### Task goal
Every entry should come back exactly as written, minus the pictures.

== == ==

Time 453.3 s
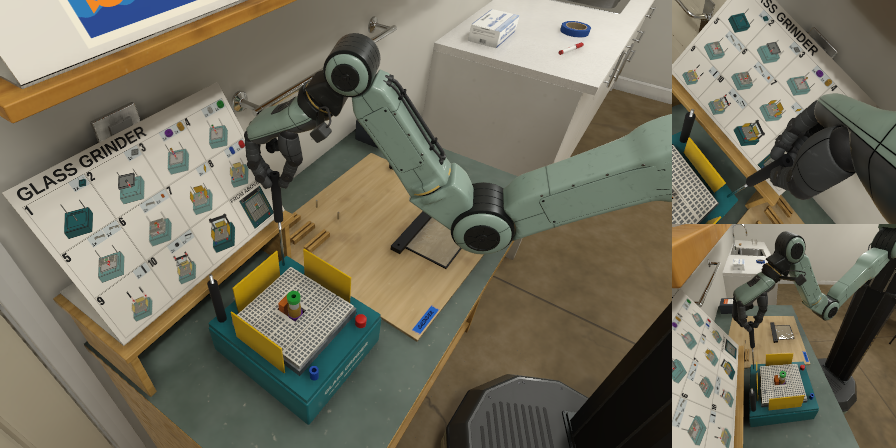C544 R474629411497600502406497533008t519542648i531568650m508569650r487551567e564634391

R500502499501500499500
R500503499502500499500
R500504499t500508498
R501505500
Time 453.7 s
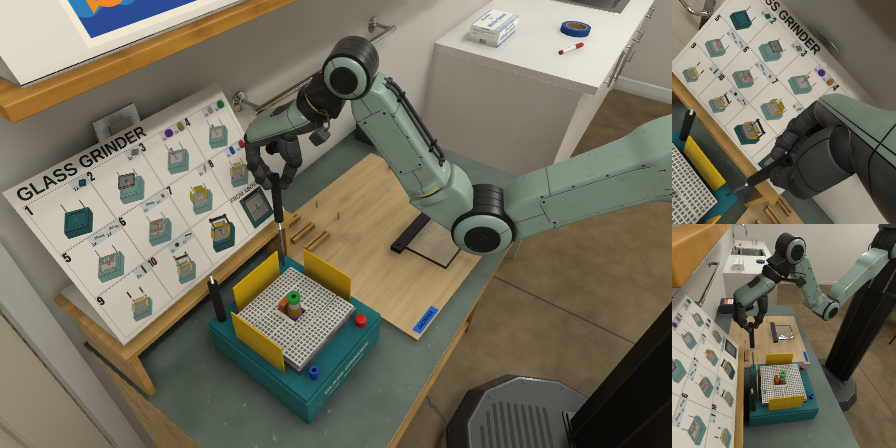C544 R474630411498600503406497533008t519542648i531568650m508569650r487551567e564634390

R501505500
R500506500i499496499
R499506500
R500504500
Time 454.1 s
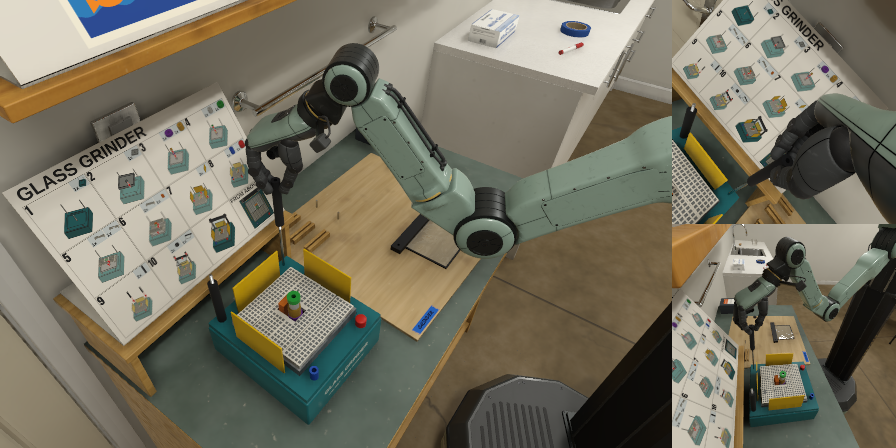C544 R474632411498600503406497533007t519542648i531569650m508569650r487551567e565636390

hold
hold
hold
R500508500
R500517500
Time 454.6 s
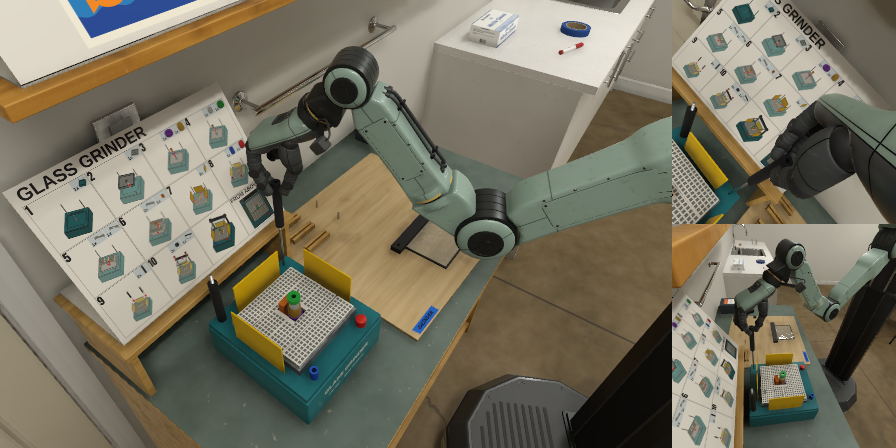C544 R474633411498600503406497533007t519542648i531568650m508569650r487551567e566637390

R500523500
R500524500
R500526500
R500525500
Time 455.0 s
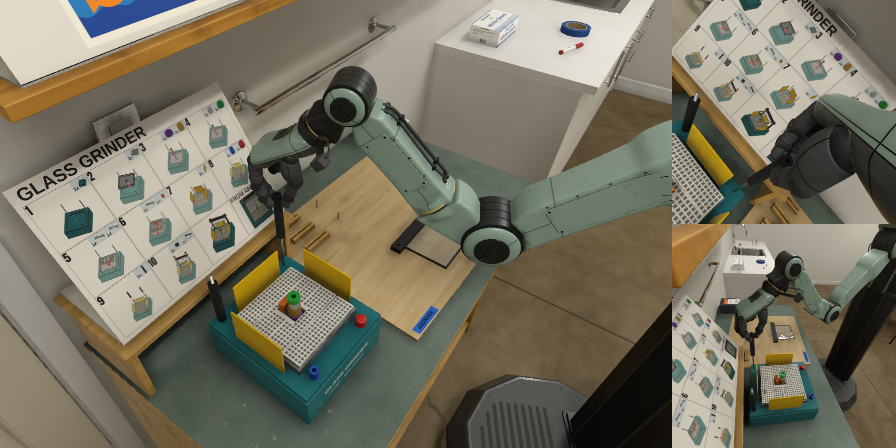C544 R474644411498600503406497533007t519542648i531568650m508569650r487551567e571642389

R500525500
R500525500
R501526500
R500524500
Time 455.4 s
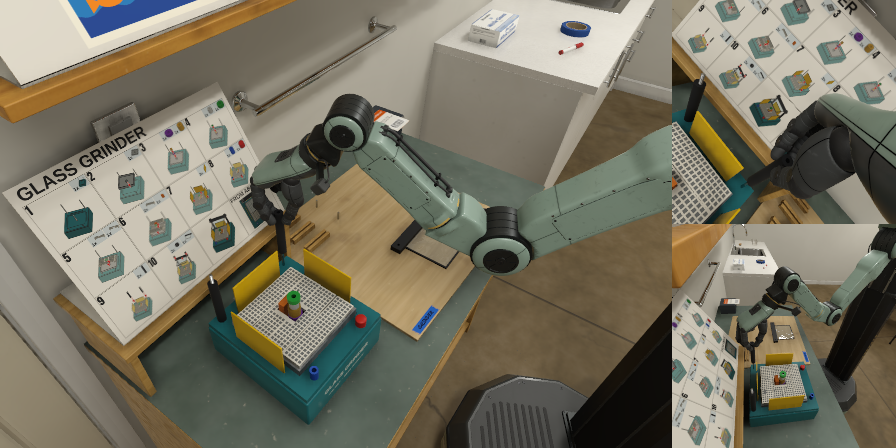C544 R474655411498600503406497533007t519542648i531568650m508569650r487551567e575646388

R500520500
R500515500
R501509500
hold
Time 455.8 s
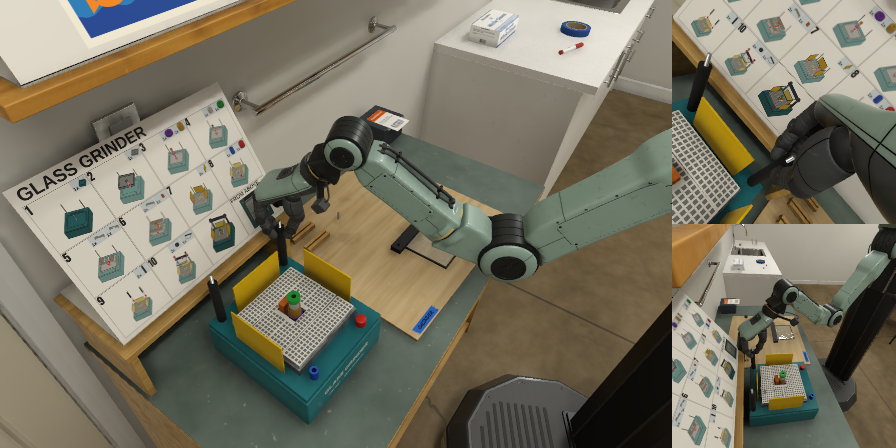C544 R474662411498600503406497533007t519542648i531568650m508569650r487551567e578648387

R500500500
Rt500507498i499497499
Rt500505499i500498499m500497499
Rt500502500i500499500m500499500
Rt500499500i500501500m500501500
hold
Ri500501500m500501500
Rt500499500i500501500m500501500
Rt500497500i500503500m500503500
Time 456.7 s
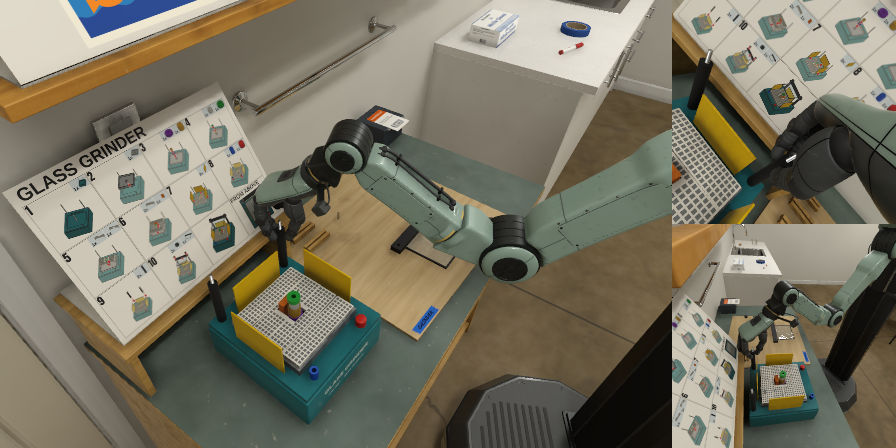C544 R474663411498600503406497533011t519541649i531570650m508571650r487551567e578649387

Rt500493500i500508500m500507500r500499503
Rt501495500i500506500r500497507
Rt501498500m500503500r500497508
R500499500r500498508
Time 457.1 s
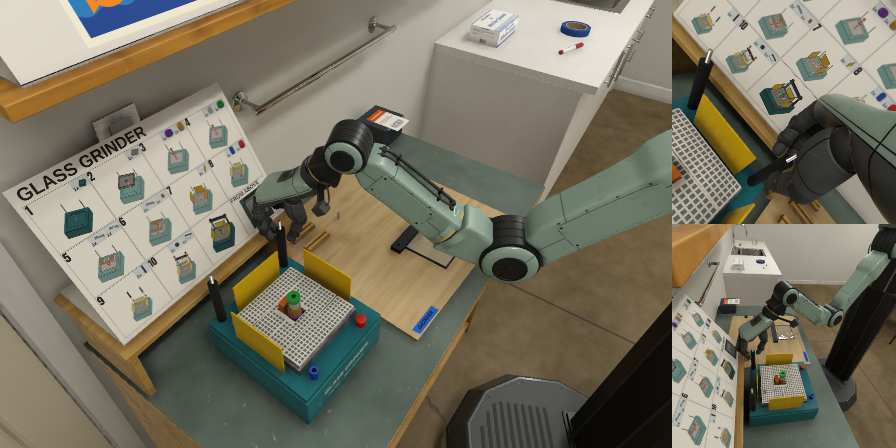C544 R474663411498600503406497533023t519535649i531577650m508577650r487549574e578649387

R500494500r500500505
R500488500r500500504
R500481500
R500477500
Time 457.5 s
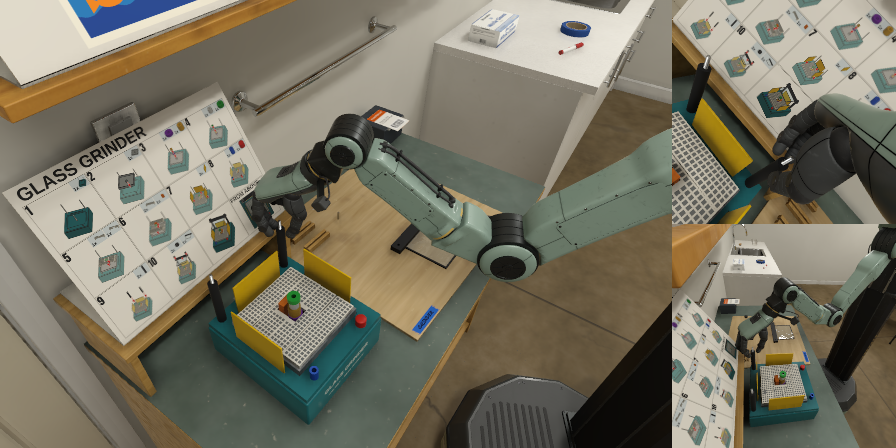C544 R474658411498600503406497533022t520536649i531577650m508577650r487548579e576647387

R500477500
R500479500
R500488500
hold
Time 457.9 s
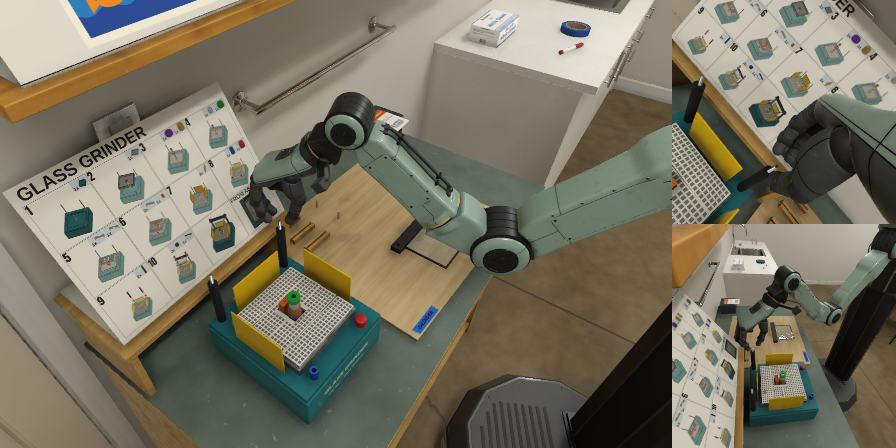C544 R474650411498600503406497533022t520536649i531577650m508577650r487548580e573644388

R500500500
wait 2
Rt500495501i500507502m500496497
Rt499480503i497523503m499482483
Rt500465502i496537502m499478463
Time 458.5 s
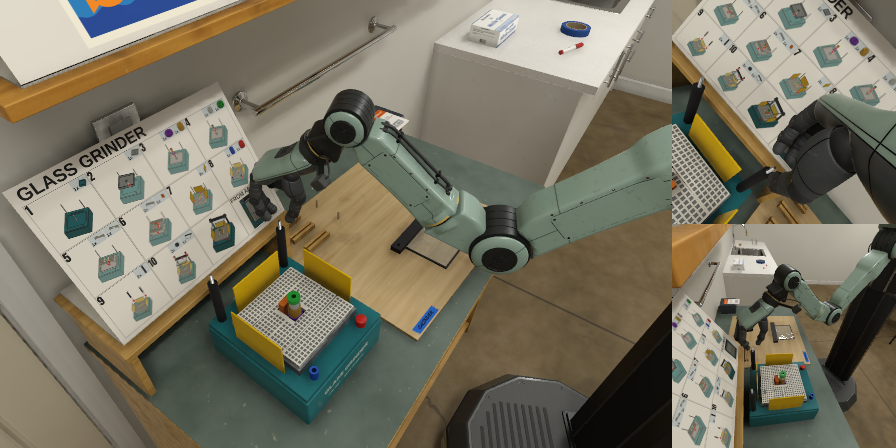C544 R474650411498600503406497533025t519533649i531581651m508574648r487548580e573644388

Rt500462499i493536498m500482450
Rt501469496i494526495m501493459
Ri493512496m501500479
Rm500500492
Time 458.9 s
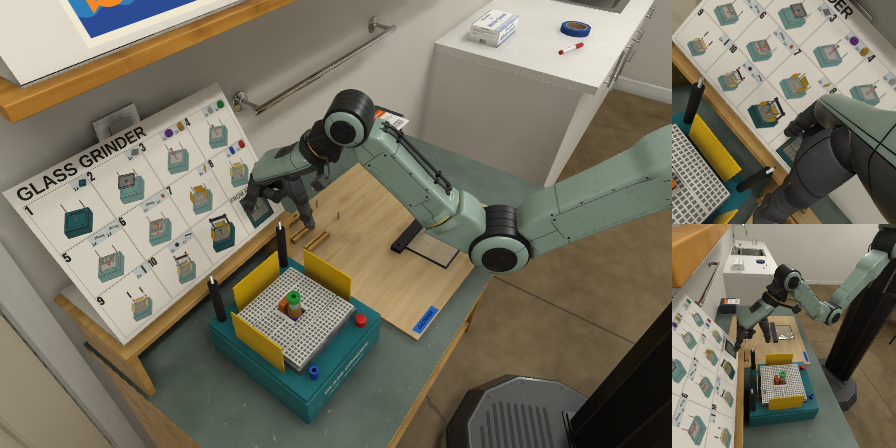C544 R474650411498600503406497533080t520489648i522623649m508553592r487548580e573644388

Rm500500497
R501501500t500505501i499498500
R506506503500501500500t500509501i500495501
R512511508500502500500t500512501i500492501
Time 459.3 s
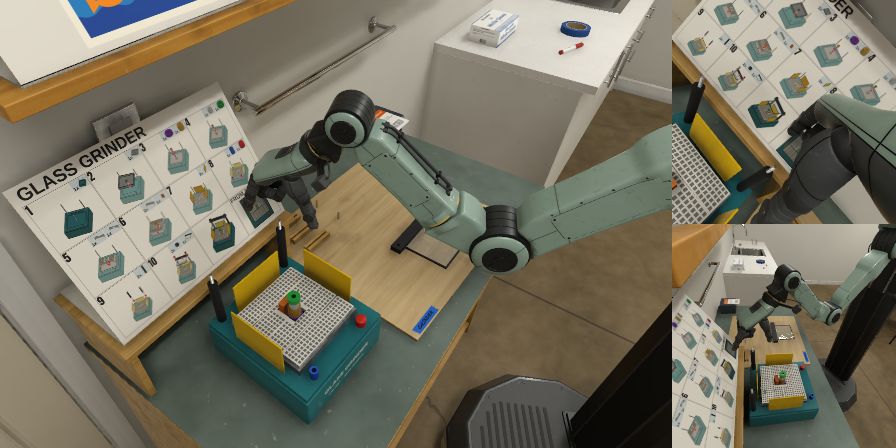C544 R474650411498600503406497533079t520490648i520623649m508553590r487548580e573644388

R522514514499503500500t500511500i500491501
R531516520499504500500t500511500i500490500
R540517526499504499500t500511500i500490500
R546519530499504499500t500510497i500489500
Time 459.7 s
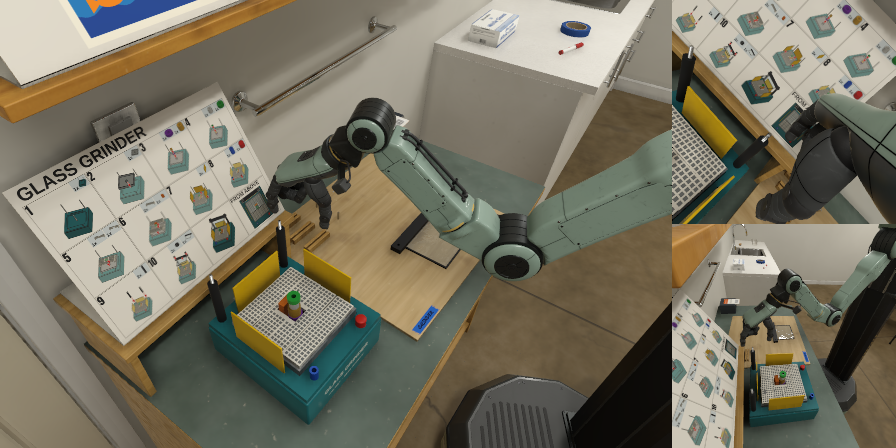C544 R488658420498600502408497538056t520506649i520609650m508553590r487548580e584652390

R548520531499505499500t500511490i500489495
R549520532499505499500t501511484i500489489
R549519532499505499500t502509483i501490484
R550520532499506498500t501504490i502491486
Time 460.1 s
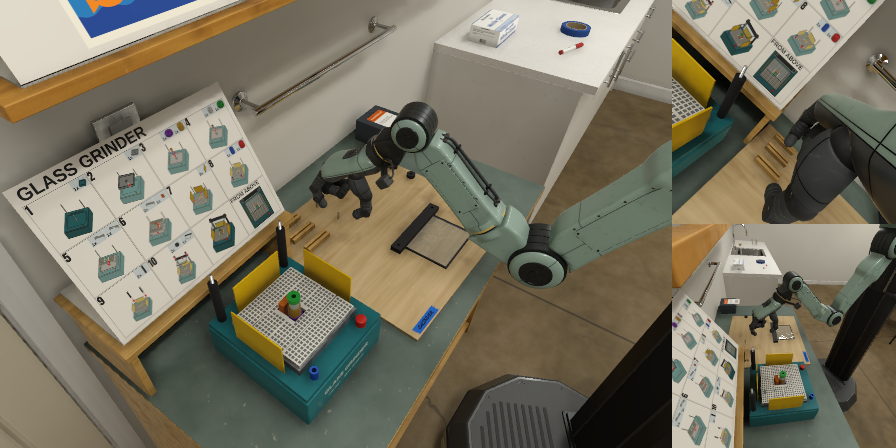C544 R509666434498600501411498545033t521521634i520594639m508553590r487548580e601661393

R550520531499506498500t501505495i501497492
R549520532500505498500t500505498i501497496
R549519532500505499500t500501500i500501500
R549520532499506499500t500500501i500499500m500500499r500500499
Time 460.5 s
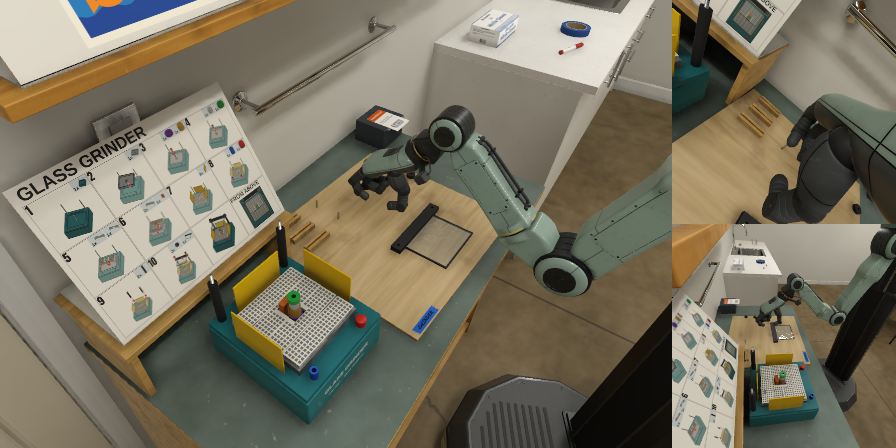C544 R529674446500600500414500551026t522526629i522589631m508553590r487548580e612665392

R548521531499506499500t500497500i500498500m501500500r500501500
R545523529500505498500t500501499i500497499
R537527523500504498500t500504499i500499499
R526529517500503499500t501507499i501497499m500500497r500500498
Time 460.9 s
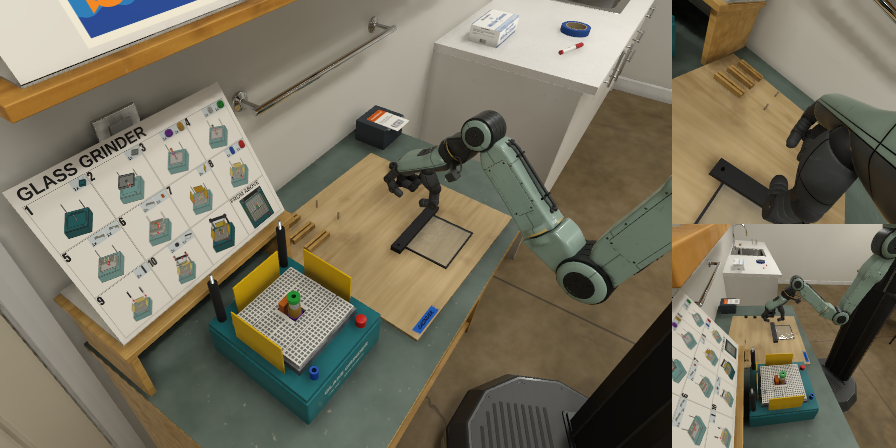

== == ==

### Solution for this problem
Time 453.3 s
C544 R474629411497600502406497533008t519542648i531568650m508569650r487551567e564634391

R500502499501500499500
R500503499502500499500
R500504499t500508498
R501505500
Time 453.7 s
C544 R474630411498600503406497533008t519542648i531568650m508569650r487551567e564634390

R501505500
R500506500i499496499
R499506500
R500504500
Time 454.1 s
C544 R474632411498600503406497533007t519542648i531569650m508569650r487551567e565636390

hold
hold
hold
R500508500
R500517500
Time 454.6 s
C544 R474633411498600503406497533007t519542648i531568650m508569650r487551567e566637390

R500523500
R500524500
R500526500
R500525500
Time 455.0 s
C544 R474644411498600503406497533007t519542648i531568650m508569650r487551567e571642389

R500525500
R500525500
R501526500
R500524500
Time 455.4 s
C544 R474655411498600503406497533007t519542648i531568650m508569650r487551567e575646388

R500520500
R500515500
R501509500
hold
Time 455.8 s
C544 R474662411498600503406497533007t519542648i531568650m508569650r487551567e578648387

R500500500
Rt500507498i499497499
Rt500505499i500498499m500497499
Rt500502500i500499500m500499500
Rt500499500i500501500m500501500
hold
Ri500501500m500501500
Rt500499500i500501500m500501500
Rt500497500i500503500m500503500
Time 456.7 s
C544 R474663411498600503406497533011t519541649i531570650m508571650r487551567e578649387

Rt500493500i500508500m500507500r500499503
Rt501495500i500506500r500497507
Rt501498500m500503500r500497508
R500499500r500498508
Time 457.1 s
C544 R474663411498600503406497533023t519535649i531577650m508577650r487549574e578649387

R500494500r500500505
R500488500r500500504
R500481500
R500477500
Time 457.5 s
C544 R474658411498600503406497533022t520536649i531577650m508577650r487548579e576647387

R500477500
R500479500
R500488500
hold
Time 457.9 s
C544 R474650411498600503406497533022t520536649i531577650m508577650r487548580e573644388

R500500500
wait 2
Rt500495501i500507502m500496497
Rt499480503i497523503m499482483
Rt500465502i496537502m499478463
Time 458.5 s
C544 R474650411498600503406497533025t519533649i531581651m508574648r487548580e573644388

Rt500462499i493536498m500482450
Rt501469496i494526495m501493459
Ri493512496m501500479
Rm500500492
Time 458.9 s
C544 R474650411498600503406497533080t520489648i522623649m508553592r487548580e573644388

Rm500500497
R501501500t500505501i499498500
R506506503500501500500t500509501i500495501
R512511508500502500500t500512501i500492501
Time 459.3 s
C544 R474650411498600503406497533079t520490648i520623649m508553590r487548580e573644388

R522514514499503500500t500511500i500491501
R531516520499504500500t500511500i500490500
R540517526499504499500t500511500i500490500
R546519530499504499500t500510497i500489500
Time 459.7 s
C544 R488658420498600502408497538056t520506649i520609650m508553590r487548580e584652390

R548520531499505499500t500511490i500489495
R549520532499505499500t501511484i500489489
R549519532499505499500t502509483i501490484
R550520532499506498500t501504490i502491486
Time 460.1 s
C544 R509666434498600501411498545033t521521634i520594639m508553590r487548580e601661393

R550520531499506498500t501505495i501497492
R549520532500505498500t500505498i501497496
R549519532500505499500t500501500i500501500
R549520532499506499500t500500501i500499500m500500499r500500499
Time 460.5 s
C544 R529674446500600500414500551026t522526629i522589631m508553590r487548580e612665392

R548521531499506499500t500497500i500498500m501500500r500501500
R545523529500505498500t500501499i500497499
R537527523500504498500t500504499i500499499
R526529517500503499500t501507499i501497499m500500497r500500498
Time 460.9 s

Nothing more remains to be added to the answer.